Most efficient way to retrieve N rows for a subset of columns

Hello,

I would like to retrieve rows from a dataset using a sequence of indexes as efficiently as possible. Each row contains many fields, so I would like to query the Arrow table for a subset of columns in order to exploit at best the column format.

My current method is the following:

def retrieve_rows(dataset: Dataset, indexes: Iterable[int], keys:List[str]):
    """Retrieved n rows from the `dataset` for the specific keys."""
    if keys is not None and len(keys) == 1:
        key = keys[0]
        retrieved_rows = map(dataset[key].__getitem__, indexes)
        retrieved_rows = [{key: x} for x in retrieved_docs]
    else:
        retrieved_rows = map(dataset.__getitem__, indexes)
        # filter keys
        retrieved_docs = [{k: v for k, v in row.items() if keys is None or k in keys} for row in retrieved_rows]
   return retrieved_docs

Limitations

However, it comes with two limitations

  1. for len(keys)==1, the whole column is loaded.
  2. for len(keys)>1, all columns are queried.

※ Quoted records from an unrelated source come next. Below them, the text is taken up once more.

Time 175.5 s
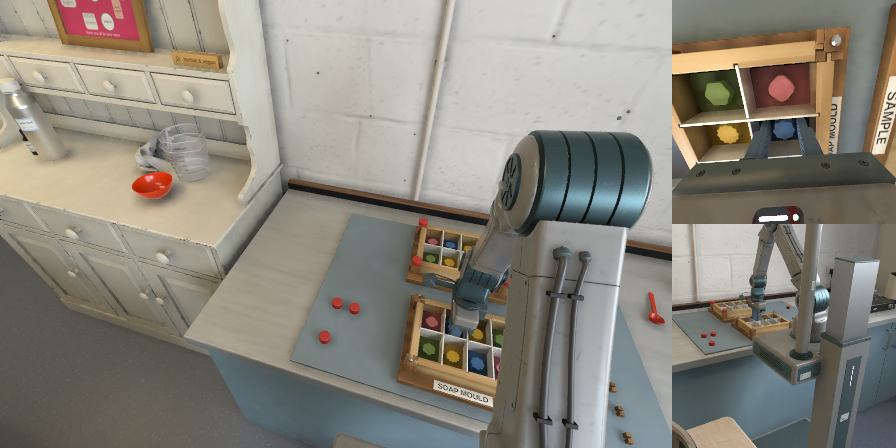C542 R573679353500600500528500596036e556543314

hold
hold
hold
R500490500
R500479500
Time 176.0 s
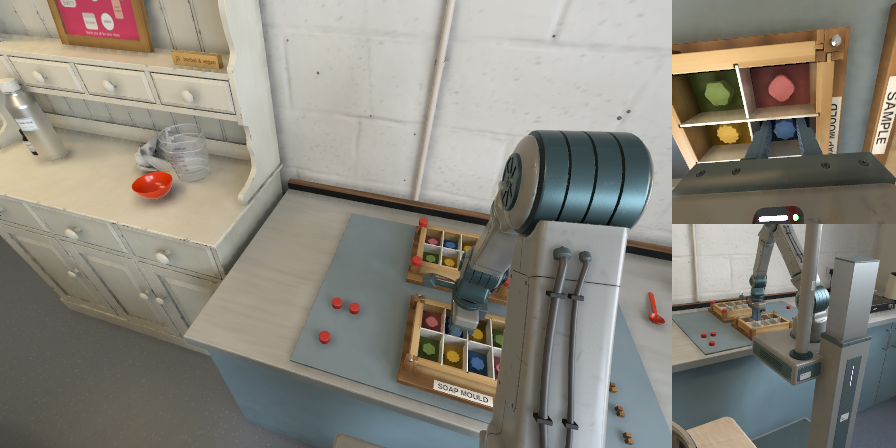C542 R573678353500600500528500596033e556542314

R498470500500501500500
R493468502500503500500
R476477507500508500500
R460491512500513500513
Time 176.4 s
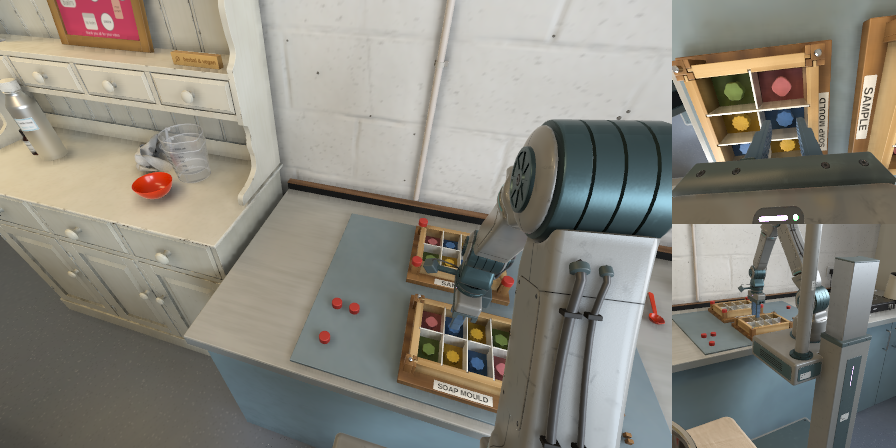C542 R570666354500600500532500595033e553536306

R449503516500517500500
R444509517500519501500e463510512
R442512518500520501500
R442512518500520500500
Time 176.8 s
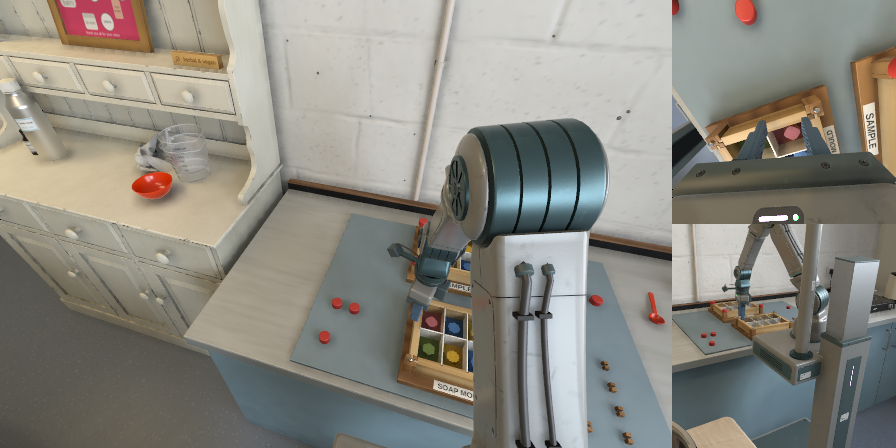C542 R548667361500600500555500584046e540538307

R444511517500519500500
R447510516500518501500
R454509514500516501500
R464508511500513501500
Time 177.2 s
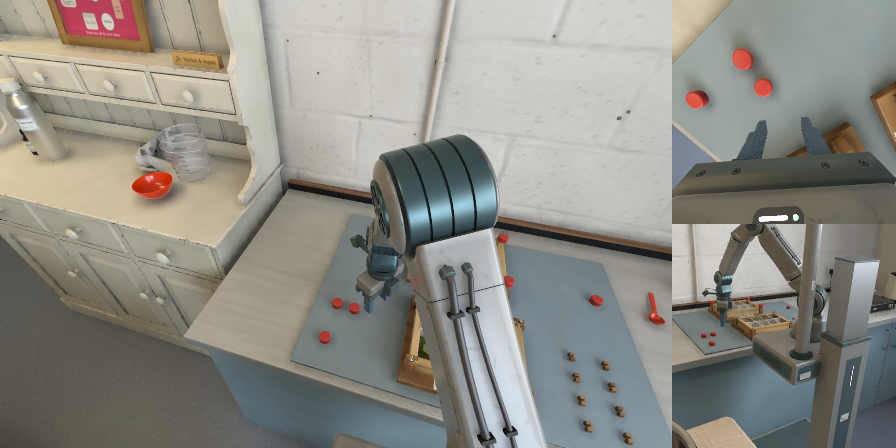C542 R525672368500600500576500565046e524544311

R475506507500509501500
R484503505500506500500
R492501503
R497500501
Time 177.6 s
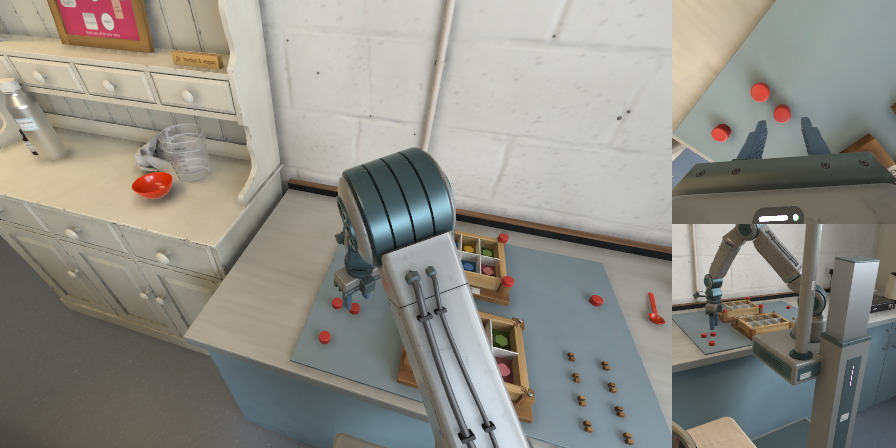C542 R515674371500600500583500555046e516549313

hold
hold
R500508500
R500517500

Dataset comes with a select method, but this create a new Dataset object, which seems quite cumbersome for my use case.

Questions

So my questions are:
a. how to query rows for a subset of columns
b. how to batch queries (or using an iterator of idx)
c. or alternatively, is it possible to return the Arrow table directly, so I can fine-tune the queries?